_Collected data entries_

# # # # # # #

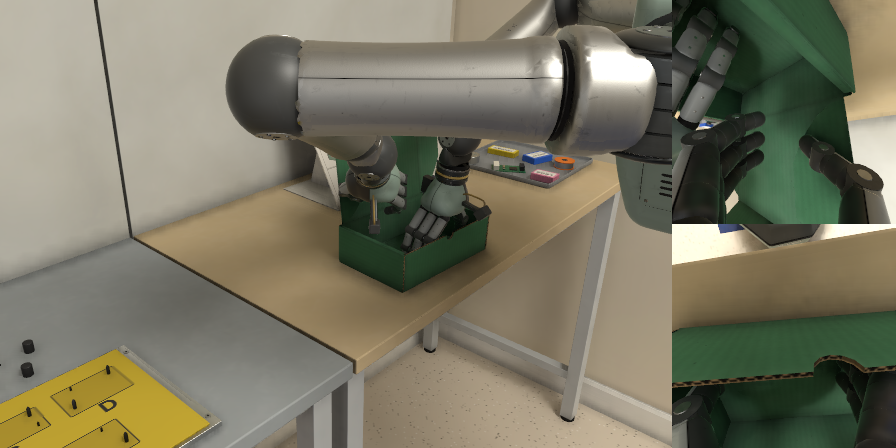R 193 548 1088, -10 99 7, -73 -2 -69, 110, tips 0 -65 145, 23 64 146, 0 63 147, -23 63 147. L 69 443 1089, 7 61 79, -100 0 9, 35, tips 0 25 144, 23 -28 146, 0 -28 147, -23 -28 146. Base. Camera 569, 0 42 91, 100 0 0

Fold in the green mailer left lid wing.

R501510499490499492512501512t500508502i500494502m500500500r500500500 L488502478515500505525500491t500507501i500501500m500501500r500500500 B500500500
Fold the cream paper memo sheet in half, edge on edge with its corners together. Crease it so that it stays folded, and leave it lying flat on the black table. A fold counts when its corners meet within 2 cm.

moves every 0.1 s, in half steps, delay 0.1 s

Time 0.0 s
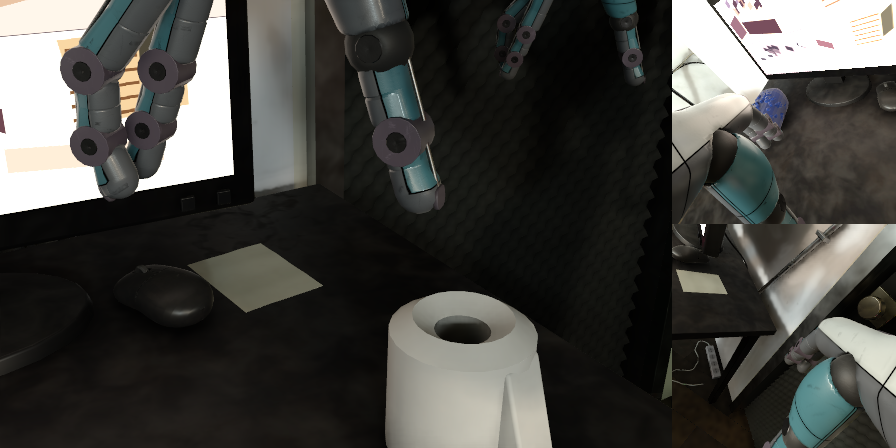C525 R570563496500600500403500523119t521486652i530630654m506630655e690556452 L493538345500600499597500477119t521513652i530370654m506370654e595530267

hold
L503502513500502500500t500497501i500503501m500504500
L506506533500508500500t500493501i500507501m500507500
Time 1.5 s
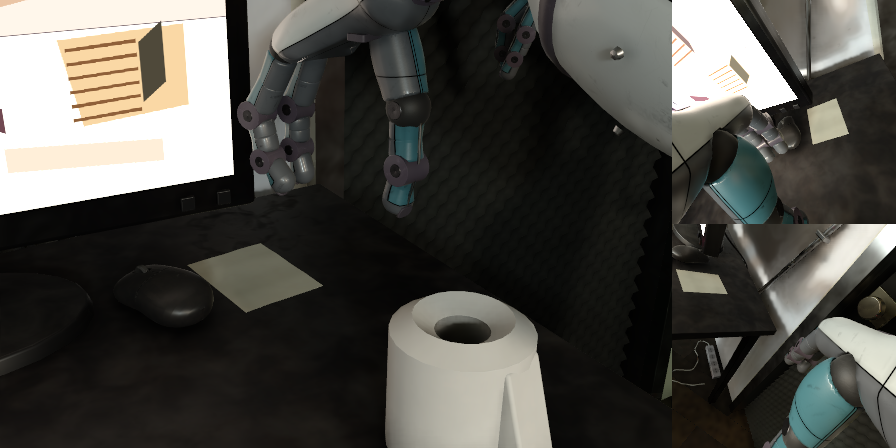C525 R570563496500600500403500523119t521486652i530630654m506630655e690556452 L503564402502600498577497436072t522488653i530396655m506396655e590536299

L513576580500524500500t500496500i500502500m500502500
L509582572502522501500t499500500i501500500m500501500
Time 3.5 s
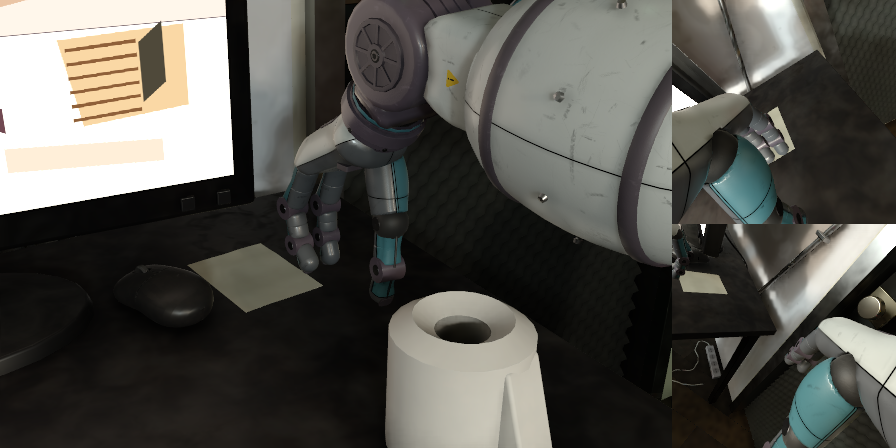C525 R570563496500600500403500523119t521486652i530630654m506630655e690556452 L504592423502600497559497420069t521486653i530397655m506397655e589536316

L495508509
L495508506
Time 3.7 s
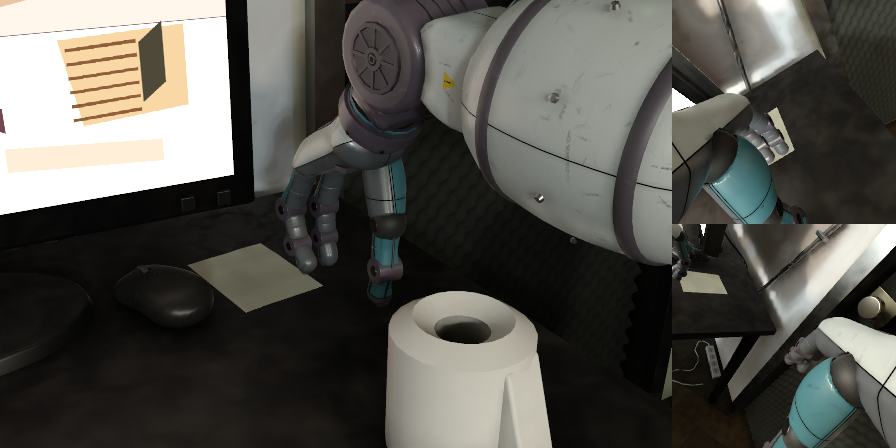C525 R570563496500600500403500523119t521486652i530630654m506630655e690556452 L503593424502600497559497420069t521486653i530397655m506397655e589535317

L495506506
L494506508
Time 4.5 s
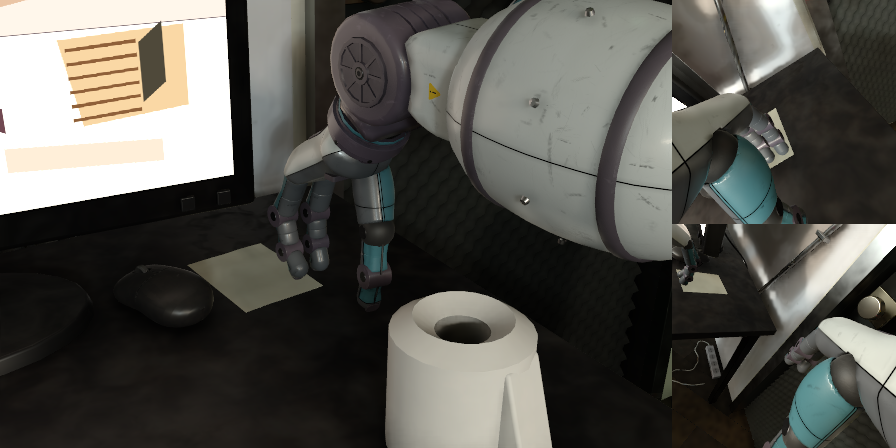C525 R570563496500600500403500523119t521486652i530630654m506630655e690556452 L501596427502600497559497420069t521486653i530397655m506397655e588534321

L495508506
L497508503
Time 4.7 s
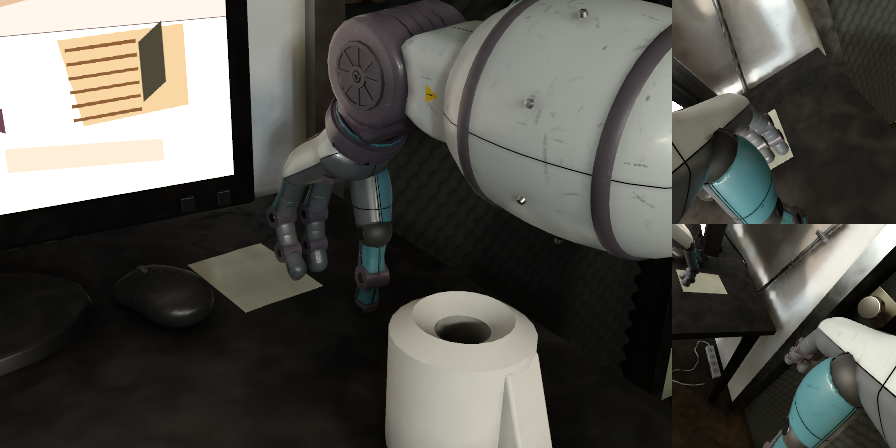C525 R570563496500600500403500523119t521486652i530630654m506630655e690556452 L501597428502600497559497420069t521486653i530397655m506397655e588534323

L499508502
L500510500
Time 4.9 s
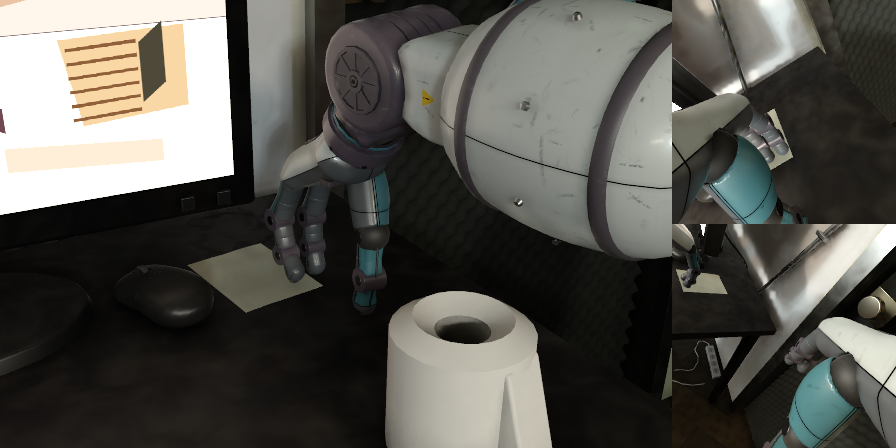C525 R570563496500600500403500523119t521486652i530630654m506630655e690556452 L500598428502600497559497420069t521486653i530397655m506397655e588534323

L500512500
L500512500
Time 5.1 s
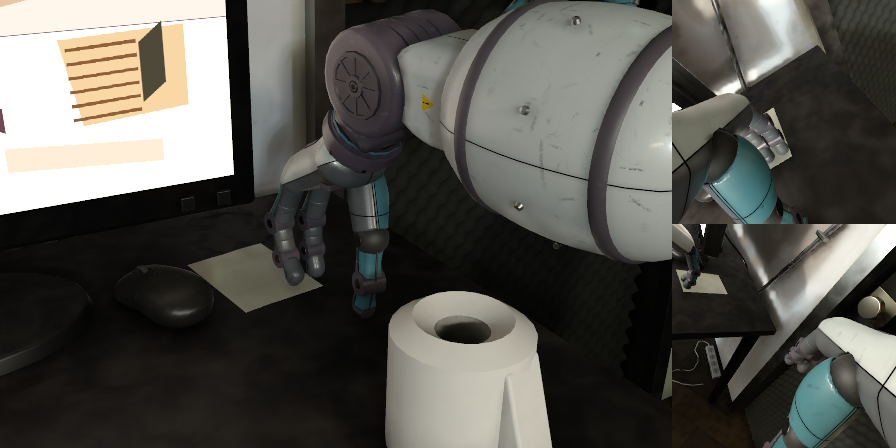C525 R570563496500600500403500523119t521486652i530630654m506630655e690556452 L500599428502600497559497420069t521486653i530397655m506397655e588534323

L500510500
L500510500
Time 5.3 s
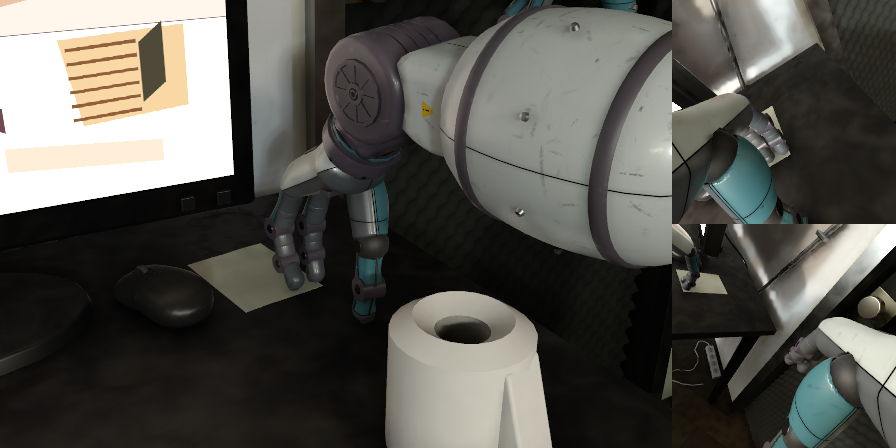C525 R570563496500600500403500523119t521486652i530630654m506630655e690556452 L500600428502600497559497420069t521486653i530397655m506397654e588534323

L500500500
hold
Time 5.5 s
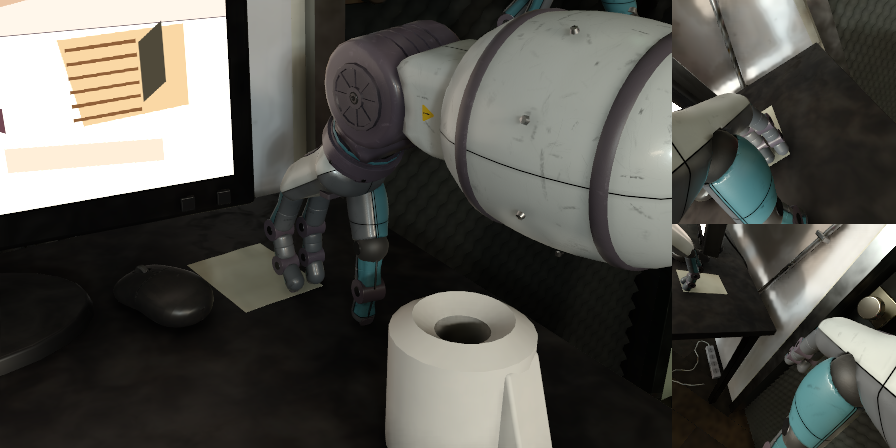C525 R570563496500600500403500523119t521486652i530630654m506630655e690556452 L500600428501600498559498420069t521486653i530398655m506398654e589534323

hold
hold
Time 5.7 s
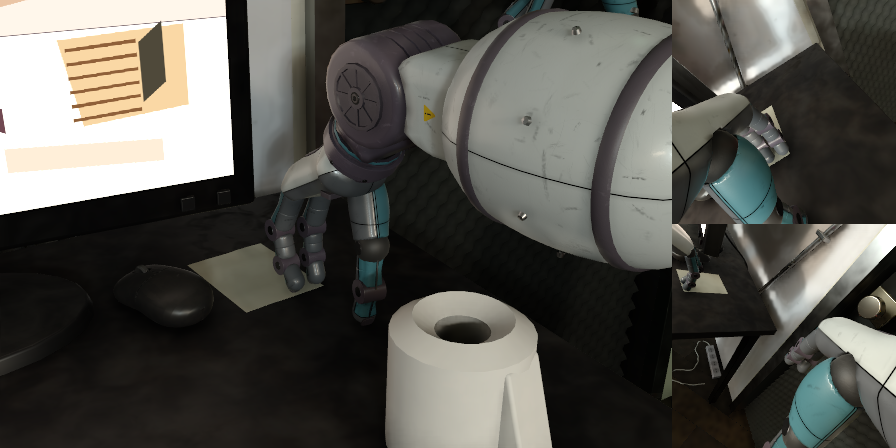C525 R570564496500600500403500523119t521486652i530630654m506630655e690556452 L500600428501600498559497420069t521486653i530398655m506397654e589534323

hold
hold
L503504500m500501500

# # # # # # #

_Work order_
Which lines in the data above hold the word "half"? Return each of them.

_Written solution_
Fold the cream paper memo sheet in half, edge on edge with its corners together. Crease it so that it stays folded, and leave it lying flat on the black table. A fold counts when its corners meet within 2 cm.
moves every 0.1 s, in half steps, delay 0.1 s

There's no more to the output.